Four weeks in
This week has probably been the hardest so far and honestly, I can only blame my mindset. I’ve been so low emotionally and have pretty much spent the week in tears.
Facing the first anniversary of my dads passing was exceptionally hard and I went from not wanting to eat to craving chocolate, I fought it for as long as I could but on the day of the anniversary I gave in. I ate profiteroles (among other things) and drank my dad’s favourite drink (Jameson’s and coke). For 24 hours I gave in and let my emotions have what they wanted.
I still attempted to have my shakes but I honestly can’t say that for a full week I had my XLS shakes daily. I didn’t try my hardest and I know that failed myself.

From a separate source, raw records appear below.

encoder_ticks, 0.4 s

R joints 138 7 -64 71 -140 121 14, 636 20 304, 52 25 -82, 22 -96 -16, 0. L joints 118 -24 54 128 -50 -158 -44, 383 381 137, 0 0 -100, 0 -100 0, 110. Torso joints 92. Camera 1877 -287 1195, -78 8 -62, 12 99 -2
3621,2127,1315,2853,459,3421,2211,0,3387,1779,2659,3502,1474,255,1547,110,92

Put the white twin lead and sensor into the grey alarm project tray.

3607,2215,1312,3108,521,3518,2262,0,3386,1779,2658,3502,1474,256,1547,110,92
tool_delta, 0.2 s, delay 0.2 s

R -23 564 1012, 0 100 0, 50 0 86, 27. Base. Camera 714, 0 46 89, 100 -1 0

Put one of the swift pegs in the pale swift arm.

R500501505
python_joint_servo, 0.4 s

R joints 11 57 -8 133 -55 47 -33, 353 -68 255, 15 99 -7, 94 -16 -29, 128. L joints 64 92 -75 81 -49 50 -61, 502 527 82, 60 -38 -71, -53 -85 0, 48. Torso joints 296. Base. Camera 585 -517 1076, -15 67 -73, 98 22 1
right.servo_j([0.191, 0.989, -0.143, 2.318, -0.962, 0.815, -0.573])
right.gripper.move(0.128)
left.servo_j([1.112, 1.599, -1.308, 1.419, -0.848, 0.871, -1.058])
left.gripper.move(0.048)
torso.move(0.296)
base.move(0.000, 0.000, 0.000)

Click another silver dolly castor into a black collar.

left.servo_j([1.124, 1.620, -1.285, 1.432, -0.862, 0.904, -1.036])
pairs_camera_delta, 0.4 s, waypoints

This week has been hard, along with the tears came anger. Anger that my positivity had gone, anger at myself for giving in and anger at the fact that I can’t flick a switch and be happy with myself.

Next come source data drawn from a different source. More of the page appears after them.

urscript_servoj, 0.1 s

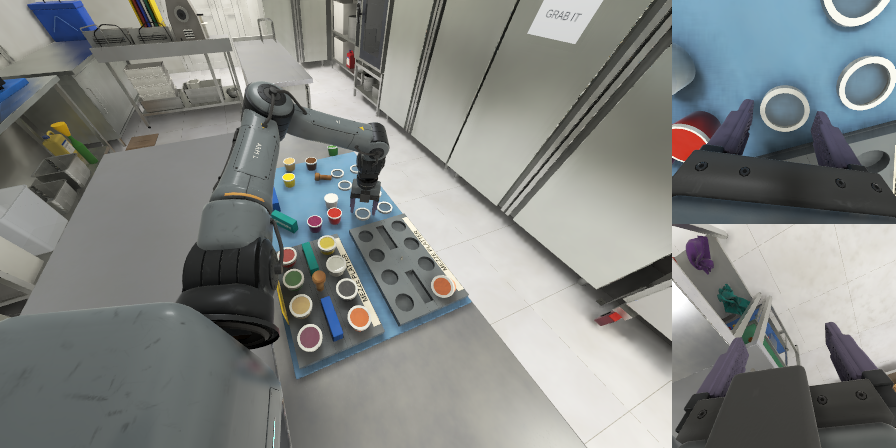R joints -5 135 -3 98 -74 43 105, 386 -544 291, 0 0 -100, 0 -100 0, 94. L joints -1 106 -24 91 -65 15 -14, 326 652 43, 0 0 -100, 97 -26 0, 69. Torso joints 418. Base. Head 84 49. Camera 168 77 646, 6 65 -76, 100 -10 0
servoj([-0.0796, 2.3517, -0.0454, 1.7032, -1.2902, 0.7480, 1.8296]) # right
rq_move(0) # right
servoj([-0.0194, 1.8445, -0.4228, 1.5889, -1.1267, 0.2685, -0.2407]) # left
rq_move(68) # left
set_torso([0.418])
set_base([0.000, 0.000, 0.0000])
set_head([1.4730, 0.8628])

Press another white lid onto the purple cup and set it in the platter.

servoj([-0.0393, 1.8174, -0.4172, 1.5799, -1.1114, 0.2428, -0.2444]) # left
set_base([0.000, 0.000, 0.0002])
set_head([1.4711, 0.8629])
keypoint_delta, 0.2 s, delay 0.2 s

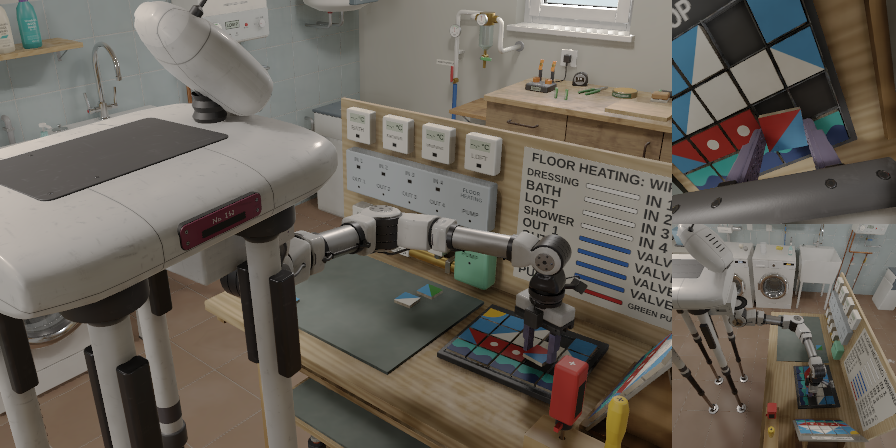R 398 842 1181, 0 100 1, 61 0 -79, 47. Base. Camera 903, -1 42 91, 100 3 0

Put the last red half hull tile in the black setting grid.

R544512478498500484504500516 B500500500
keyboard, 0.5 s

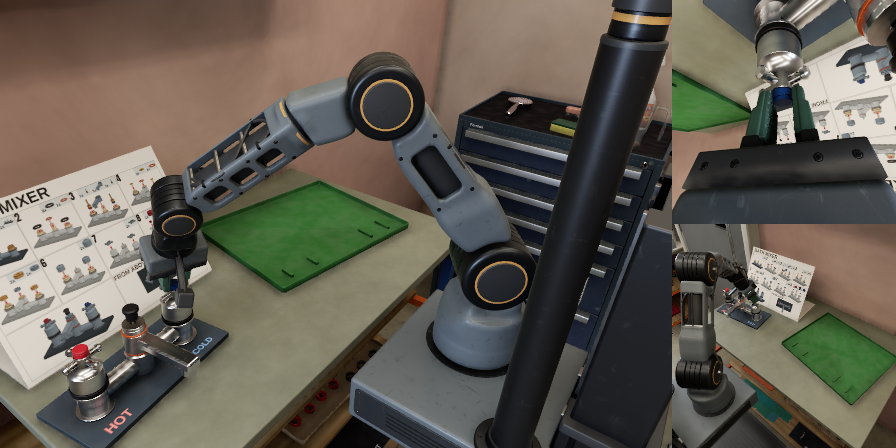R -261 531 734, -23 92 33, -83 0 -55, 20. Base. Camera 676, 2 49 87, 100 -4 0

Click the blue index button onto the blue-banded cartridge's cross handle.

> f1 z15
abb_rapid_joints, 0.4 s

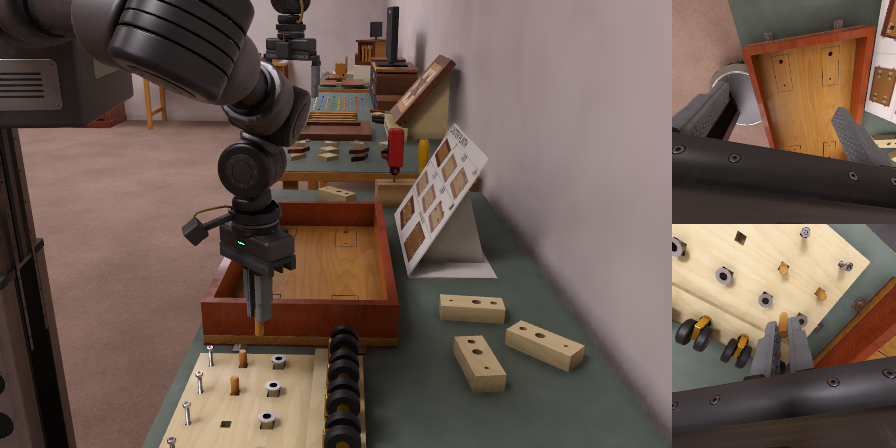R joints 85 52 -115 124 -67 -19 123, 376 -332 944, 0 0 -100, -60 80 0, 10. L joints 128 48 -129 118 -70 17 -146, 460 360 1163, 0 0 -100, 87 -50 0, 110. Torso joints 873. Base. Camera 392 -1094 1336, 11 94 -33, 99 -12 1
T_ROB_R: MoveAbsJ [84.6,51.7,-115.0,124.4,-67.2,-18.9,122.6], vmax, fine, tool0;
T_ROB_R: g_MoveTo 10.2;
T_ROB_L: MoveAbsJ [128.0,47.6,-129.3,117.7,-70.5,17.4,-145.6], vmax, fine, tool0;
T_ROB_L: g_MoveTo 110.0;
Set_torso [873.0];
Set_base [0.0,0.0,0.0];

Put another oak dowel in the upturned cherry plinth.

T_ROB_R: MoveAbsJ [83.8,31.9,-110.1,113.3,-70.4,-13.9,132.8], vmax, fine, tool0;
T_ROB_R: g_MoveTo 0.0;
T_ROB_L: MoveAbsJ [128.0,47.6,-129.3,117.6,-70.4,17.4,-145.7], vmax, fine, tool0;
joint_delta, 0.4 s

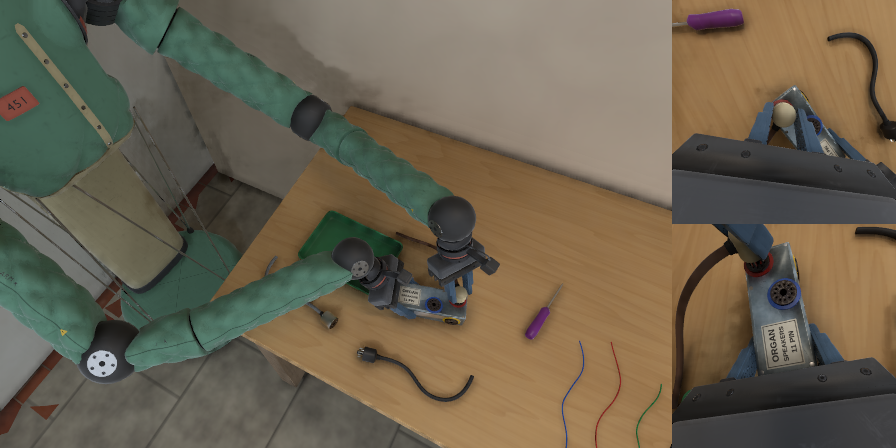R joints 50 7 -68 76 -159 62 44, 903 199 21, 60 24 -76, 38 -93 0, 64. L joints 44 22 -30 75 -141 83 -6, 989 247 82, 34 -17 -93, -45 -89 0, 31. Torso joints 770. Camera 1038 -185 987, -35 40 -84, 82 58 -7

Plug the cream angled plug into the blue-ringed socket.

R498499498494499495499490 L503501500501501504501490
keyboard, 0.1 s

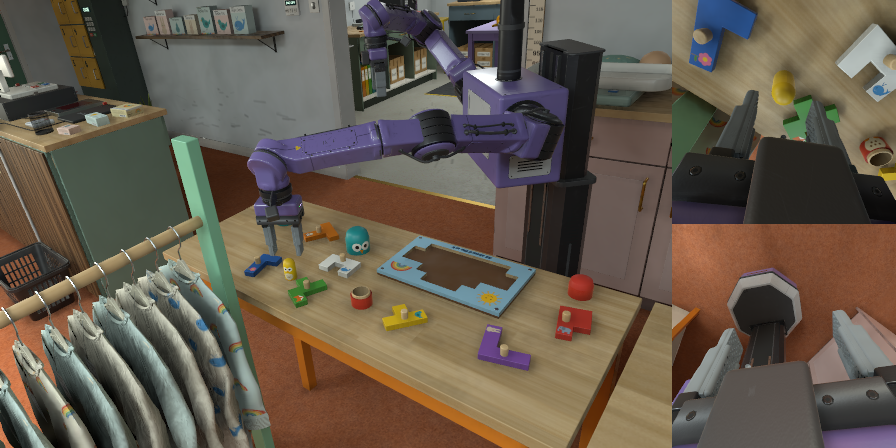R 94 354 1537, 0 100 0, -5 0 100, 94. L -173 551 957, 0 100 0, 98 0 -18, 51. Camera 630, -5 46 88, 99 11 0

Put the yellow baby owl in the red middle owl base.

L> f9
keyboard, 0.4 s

I did go to my Bounce Boogie class. For those that haven’t heard of it before. Bounce Boogie involves you carrying out a series of dance moves (a bit like clubbercise) but on a small trampoline. This allows for extra calories to be burned but also lower impact on the knees. They say that a full one-hour session can burn up to 800 calories.

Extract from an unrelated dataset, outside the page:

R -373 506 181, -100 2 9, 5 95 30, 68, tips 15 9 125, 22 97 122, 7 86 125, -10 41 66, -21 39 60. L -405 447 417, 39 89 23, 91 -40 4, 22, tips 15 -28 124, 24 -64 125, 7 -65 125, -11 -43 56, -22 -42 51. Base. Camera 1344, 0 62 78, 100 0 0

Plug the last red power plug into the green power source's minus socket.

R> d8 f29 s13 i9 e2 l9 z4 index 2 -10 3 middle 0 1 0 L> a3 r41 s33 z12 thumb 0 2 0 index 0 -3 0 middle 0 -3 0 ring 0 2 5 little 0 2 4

For an hour I worked on keeping my balance and dancing my frustration out and for a bit, I forgot that I was sad but then the black cloud returned and I felt myself slump again.
That being said I will return to Boogie Bounce again because the morning after my class I felt pain in muscles I didn’t even know I had.
What the scales say
The scales this week were the only thing that wasn’t as low as my mood and sadly I put on a lb, but I only have myself to blame.
This week ahead
I am going to give myself a swift kick up the bum and get my act together, I don’t want another week like this one. Not only did I not do half of what I had planned but I gained and I will not allow that to happen again.
So for this week, I am planning on:
- Spending more time over the park with my furbabies.
- Use my treadmill at least 5 out of the 7 days.
- Put my music on and dance around like no one is watching (this is normally good for my mood too)
- Find a new activity to challenge me.